Applied Mathematic Seminar

Nonlocal calculus, nonlocal balance laws and asymptotically compatible discretizations
Wed, 19 March, 2014 8:00pm

Speaker: Qiang Du, Penn State University

Abstract: Nonlocality is ubiquitous in nature. While partial differential
equations (PDE) have been used as effective models of many physical
processes, nonlocal models and nonlocal balanced laws are also attracting
more and more attentions as possible alternatives to treat anomalous
process and singular behavior. In this talk, we exploit the use of a
recently developed nonlocal vector calculus to study a class of constrained
value problems on bounded domains associated with some nonlocal
balance laws.

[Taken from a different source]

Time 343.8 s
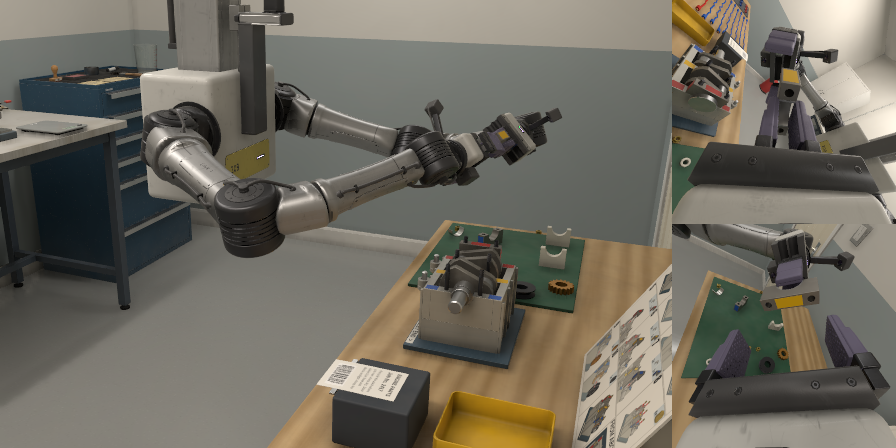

The nonlocal calculus of variations then offers
striking analogies between nonlocal model and classical local PDE models
as well as the notion of local and nonlocal fluxes. We discuss the
consistency of nonlocal models to local PDE limits as the horizon, which
measures the range of nonlocal interactions, approaches
zero. In addition, we present asymptotically compatible discretizations
that provide convergent approximations in the nonlocal setting with a
nonzero horizon and are also convergent asymptotically to the
local limit as both the horizon and the mesh size are taking to zero.
Such asymptotically compatible discretizations can be more
robust for multiscale problems with varying length scales.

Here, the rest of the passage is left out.